I spent many hours (approximately 24) listening to the Bonhoeffer book by Eric Mataxes. I learned much about Bonhoeffer and much about the goings on in Nazi Germany.
Hitler seemed to have been as close to a purely evil human as one can get. Yet looking at my own sinfulness . . . . . ‘there but for the grace of God go I”.
We reportedly have many, many evil despots in the world today. But I wonder if we secretly would like someone to kill them instead of ask a loving God save them? And still have we once prayed for God to save their souls? In the eyes of a holy God the despots are no more evil or sinful than I, yet for some reason I think I am more worthy and deserving of the sacrifice of Jesus than they. I seldom pray for God to work in the lives of the terrorists, but Jesus died for them too.
Getting back to the book. . . . if in the same circumstance would I plot to kill a killer or simply give tacit consent for the attrocities because I am too scared for my own life and the lives of others to stand up for what is right?
I guess much has been written and researched on music and worship.
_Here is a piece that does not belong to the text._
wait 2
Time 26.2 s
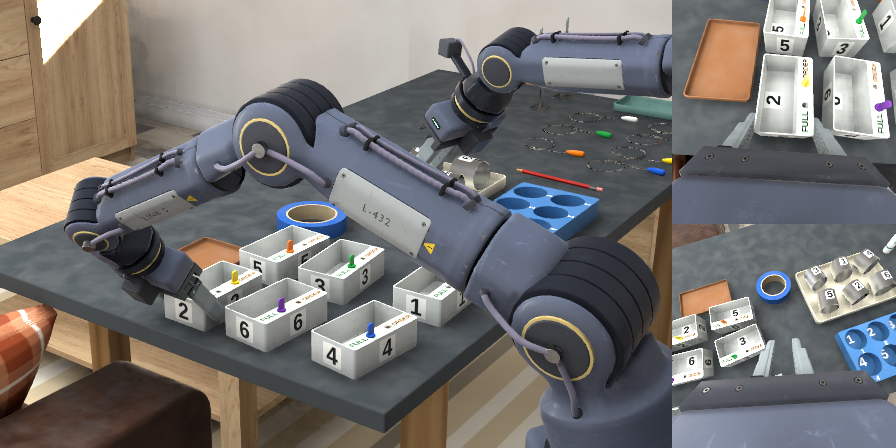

But is there a Biblical principle that can be harvested as a guide for ‘what kind of music is appropriate’?
God gives us regulations for worship (see Cain and Abel, the Book of Leviticus, Isaiah, Nadab and Abihu among others) so we know there is a right way and a wrong way to worship. Do these regulations include music? Is it just in the heart or in the instuments or in the lyrics??
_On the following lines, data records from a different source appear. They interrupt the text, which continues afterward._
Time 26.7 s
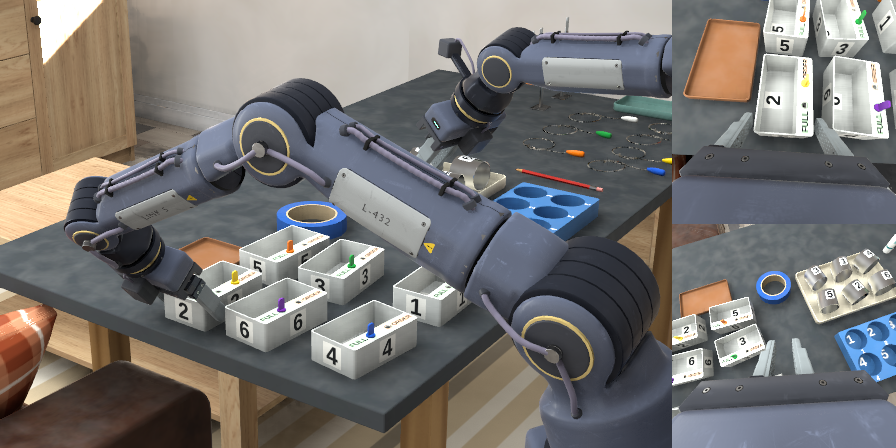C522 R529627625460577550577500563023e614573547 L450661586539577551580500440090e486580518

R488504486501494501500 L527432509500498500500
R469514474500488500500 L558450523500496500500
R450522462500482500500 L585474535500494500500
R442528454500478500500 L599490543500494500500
Some say ‘real worship’ requires an organ/piano. Some says that’s too old fashioned.
Are electric guitars and drums the new piano and organ??
Still working on it.
I’ve been pondering this question for several years and still have not come up with a satisfying answer. The question is “how much of life is dependence on God and allowing Him to work in my life AND how much is me doing all I can with what I have?”
As I study the Bible and listen to podcasts like ‘the white horse inn’ I am convinced of my inadequacy in accomplishing anything. I am so inseparable from sin, and sin affects me so much that NOTHING I have or am is up to the standard set by God.
I, also am created in God’s image and likeness and so have some goodness in me. It is not ‘godness’ or ‘a piece of God’ but it is something that makes me different from all other creatures in the universe.
I guess one major part of this is ‘what exactly is meant by ‘made in the image of God”?
Do I have enough ‘imago dei’ for me to push myself hard and accomplish great things?????
If I can do nothing (because of sin) why should I do anything?? If I am so inherently sinful can I do anything for God??? Aren’t all my good deeds like ‘filthy rags’ before God.
Still working on it.
Having a discussion with a friend about attending a ‘praise and worship’ service at a parachurch organization brought up several ideas to ponder and questions to try to answer. When is the music worship and when is it all glorifying to God??
Is it all God glorifying if the musicians are using thier gifts and talents to the best of their abilities to point people to God.
What if ‘I’ am not moved emotionally and others are?? Is it worship.
God has certain stipulations for worship of Him (see Nadab and Abihu (1 Kings 15:25ff)), is an an outpouring of emotion from me automatically necessitate an outpouring of the Holy Spirit?? How do you know??
In my Bible classes we are studying the Gospel of Matthew. In Matt. 16 Jesus asks his disciple, “who do the people say I am?” So I started wondering if Jesus was that confusing when he told us who he truly is. It seems to me he was pretty clear. Sure we need to use a little investigation to understand exactly how all the ‘person of Christ’ and the ‘trinity’ and the ‘soverereignty of God/resposibility of man’ stuff works. But I am a firm believer in the premise ‘If God wanted us to know certain things, He would be pretty clear about it’.
Yes, many things are a mystery, but we also can know many things about God. I sure think much of that which God wants us to know He made it clear enough for us to know, otherwise it confusing and somewhat unknowable, and I don’t think that’s the way God works.